In its first full drug appraisal, on the use of taxanes for treating ovarian cancer, the National Institute for Clinical Excellence has recommended use of paclitaxel, in combination with a platinum therapy, as the standard initial treatment following surgery (p716). This is a welcome step towards the abolition of the unfair system of "postcode prescribing" whereby access to expensive drugs, such as paclitaxel, depends on where a patient lives.
The NICE guidance (which the Government "expects the NHS to follow") is unlikely to cause clinical controversy, although it could produce financial problems for those health authorities that are not currently prescribing paclitaxel, or are prescribing it only for selected patients. At Guy's and St Thomas's hospitals NHS trust, in London, paclitaxel is used in ovarian cancer and accounts for £0.5m a year, or 20 per cent of the money spent on oncology drugs. This is much more than is spent on any other single drug in oncology.

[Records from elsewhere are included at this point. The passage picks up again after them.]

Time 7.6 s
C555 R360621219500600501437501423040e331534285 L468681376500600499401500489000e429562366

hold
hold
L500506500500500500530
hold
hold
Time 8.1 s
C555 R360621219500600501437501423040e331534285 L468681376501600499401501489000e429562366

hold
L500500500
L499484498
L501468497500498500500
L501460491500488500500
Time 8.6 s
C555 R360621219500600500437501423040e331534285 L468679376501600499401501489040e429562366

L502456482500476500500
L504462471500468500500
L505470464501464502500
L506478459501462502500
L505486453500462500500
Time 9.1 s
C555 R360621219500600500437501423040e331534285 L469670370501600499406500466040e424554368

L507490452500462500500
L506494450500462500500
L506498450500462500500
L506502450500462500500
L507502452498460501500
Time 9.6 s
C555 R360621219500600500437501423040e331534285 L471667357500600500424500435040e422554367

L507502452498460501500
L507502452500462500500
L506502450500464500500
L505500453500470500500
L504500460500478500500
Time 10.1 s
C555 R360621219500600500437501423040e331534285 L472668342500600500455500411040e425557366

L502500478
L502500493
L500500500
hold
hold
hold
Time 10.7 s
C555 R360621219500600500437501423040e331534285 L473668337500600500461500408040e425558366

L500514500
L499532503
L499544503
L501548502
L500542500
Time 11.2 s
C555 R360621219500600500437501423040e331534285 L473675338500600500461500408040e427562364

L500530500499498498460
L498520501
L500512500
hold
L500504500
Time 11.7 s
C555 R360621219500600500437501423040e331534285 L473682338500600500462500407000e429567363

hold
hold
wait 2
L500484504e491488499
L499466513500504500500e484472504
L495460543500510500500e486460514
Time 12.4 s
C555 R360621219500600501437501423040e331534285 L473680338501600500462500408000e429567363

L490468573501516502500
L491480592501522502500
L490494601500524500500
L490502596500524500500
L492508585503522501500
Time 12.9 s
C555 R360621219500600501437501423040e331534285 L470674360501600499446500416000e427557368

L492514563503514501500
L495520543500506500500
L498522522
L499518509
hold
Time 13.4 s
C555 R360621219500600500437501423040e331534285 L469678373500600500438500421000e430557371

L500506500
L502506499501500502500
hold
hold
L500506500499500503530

The NICE guidance is based on clinical trial evidence that adding paclitaxel to regimens for treating ovarian cancer can improve progression-free and overall survival. The guidance will be reviewed in March, 2001. By then, there may be new data, including further results from the UK-based ICON-3 trial. Preliminary results from that trial, reported last year (PJ, June 5, 1999, p817), caused surprise in that, in contrast to earlier trials, there was no significant difference in overall or progression-free survival between a paclitaxel/carboplatin regimen and two standard regimens (single agent carboplatin and a combination of cyclophosphamide, doxorubicin and cisplatin). Data may also become available on use of docetaxel, a taxane not currently licensed for use in ovarian cancer. A trial comparing paclitaxel and docetaxel, both given with a platinum compound, is under way.
Some of the next NICE appraisals could well be more controversial. For example, the use of COX-2 inhibitors for treating musculoskeletal disease is on the NICE schedule for this year. There are now two COX-2 specific inhibitors on the market in the UK (see p717), offering the promise of greater safety - at greater cost. How will the NICE weigh up the evidence on who should be treated with these drugs?